The couple own a home in Clearwater, Fla., where the church has its central training and retreat center, and they maintain an apartment in New York, a cabin in Vermont and a place in Nantucket, Mass. They spend much of their time in their residences in Washington’s upscale Forest Hills neighborhood and in Annapolis, Maryland’s picturesque waterfront capital, where their 80-foot Trumpy yacht is often moored.

The five-bedroom red-brick home in the Annapolis historic district, which the couple bought in 2010, is on the market for $1.8 million. Coale said there's "a little truth" to the theory that he and Van Susteren saw less reason to stay in the capital once O'Malley left office.

"I don't think I'll be going to the governor's house" now that Republican Larry Hogan has moved in, Coale said. "Don't know Larry. Never met him."

On ABC’s “This Week” in January, Van Susteren described O’Malley as “the big sleeper candidate” of 2016 without disclosing his friendship with her husband — raising eyebrows among some journalists. More recently, on her own show, she made a point of telling viewers about the connection.

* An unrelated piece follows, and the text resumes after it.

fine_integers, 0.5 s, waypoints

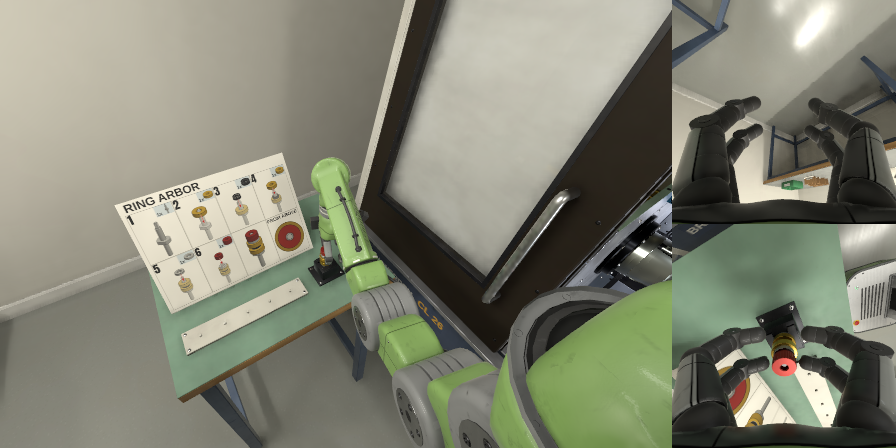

While accompanying Van Susteren on a 2008 reporting trip to Georgia, Coale got to know Sarah and Todd Palin, who were in town campaigning for a Republican Senate candidate. Coale learned that the Palins were deeply in debt related to legal investigations in Alaska and helped Sarah Palin set up a political action committee to address it.

He spoke about the PAC with another pal, New York Post gossip columnist Cindy Adams, who promptly mentioned the fund in her column. “Like, within three days,” Coale said, $400,000 was donated.

Coale said O’Malley hasn’t always been thrilled by his choice of allegiances, particularly when Coale supported McCain in 2008 after Clinton lost the Democratic nomination to Barack Obama. During the 2012 presidential race, Coale spent time on the campaign bus of Republican Herman Cain. “It was a hoot,” he said. “The guy’s funny.”

Asked about Coale’s other friends, O’Malley fell back on a line he often uses in other contexts: “I think he’s a broad-minded guy who understands we’re all in this together.”